Here in the foothills, a few enterprising sons showed interest in harvesting another type of crop, one with a longer growing season but plentiful. Instead of cotton or corn, both fetching lower prices on the open market, they decided to gather the fruit of the forest: wood. Trees of a wide variety grew in the mountains to the west. Technology of the era offered cheaper ways to bring them down and cut them up into board feet of lumber. Portable steam engines could power sawmills, dragged to where a tree was felled, allowing wood to be cut up on the spot. They were called “peckerwood” mills and made the process of bringing timber to market easier. Instead of hauling the trunk of an entire tree out of the woods, it could be cut up there. Another innovation involved temporary rail lines with small trains called “shays” that could transport the wood from remote locations to established lines for shipment. The advent of the logging industry served as a precursor to furniture markets.

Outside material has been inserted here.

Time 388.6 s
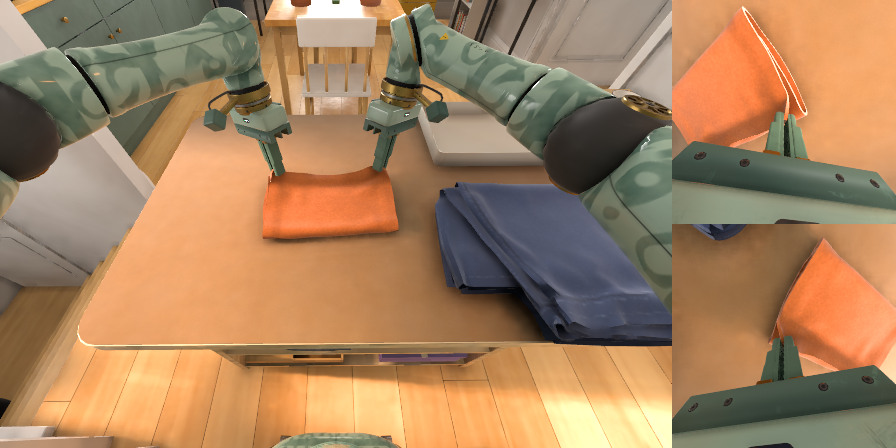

In 1875, a retail furniture dealer with stores in Charlotte and Wilmington decided to improve on the idea. He sought to converge his business with a logging operation. He would gather the raw material at its source and turn it into a finished, value-added product. His idea was to get as far into the mountains as the railroad would take him to where the trees were most abundant. From there, he would build a factory and ship finished goods to homes across the country. Setting up a factory in Old Fort, Daniel A. Smith went into the furniture manufacturing business.

Smith’s effort came at a time when people looked at machine-made items with wonder. All their lives, they lived with hand-made furniture. The newness of such precision in making one dresser look like another intrigued the buying public. He banked on the novelty of factory-made furniture and was not disappointed. Customers who could afford it, bought his product. Mechanized manufacture was in business with “a large supply of the best native woods, walnut, ash, poplar, maple, oak and pine” for customers to choose from. The machinery at Old Fort equaled the handmade work of “50 to 60 cabinet makers” with less than half the “hands” (an age-old euphemism for workers). Estimates of the era were that Smith’s operation tripled the value of the wood by turning it into a useful commodity.

Though his name never comes up in the creation of the furniture industry in western North Carolina, it should. His vision blazed the trail that all others followed. D.A. Smith’s willingness to fund the first factory laid a foundation upon which all others would one day build.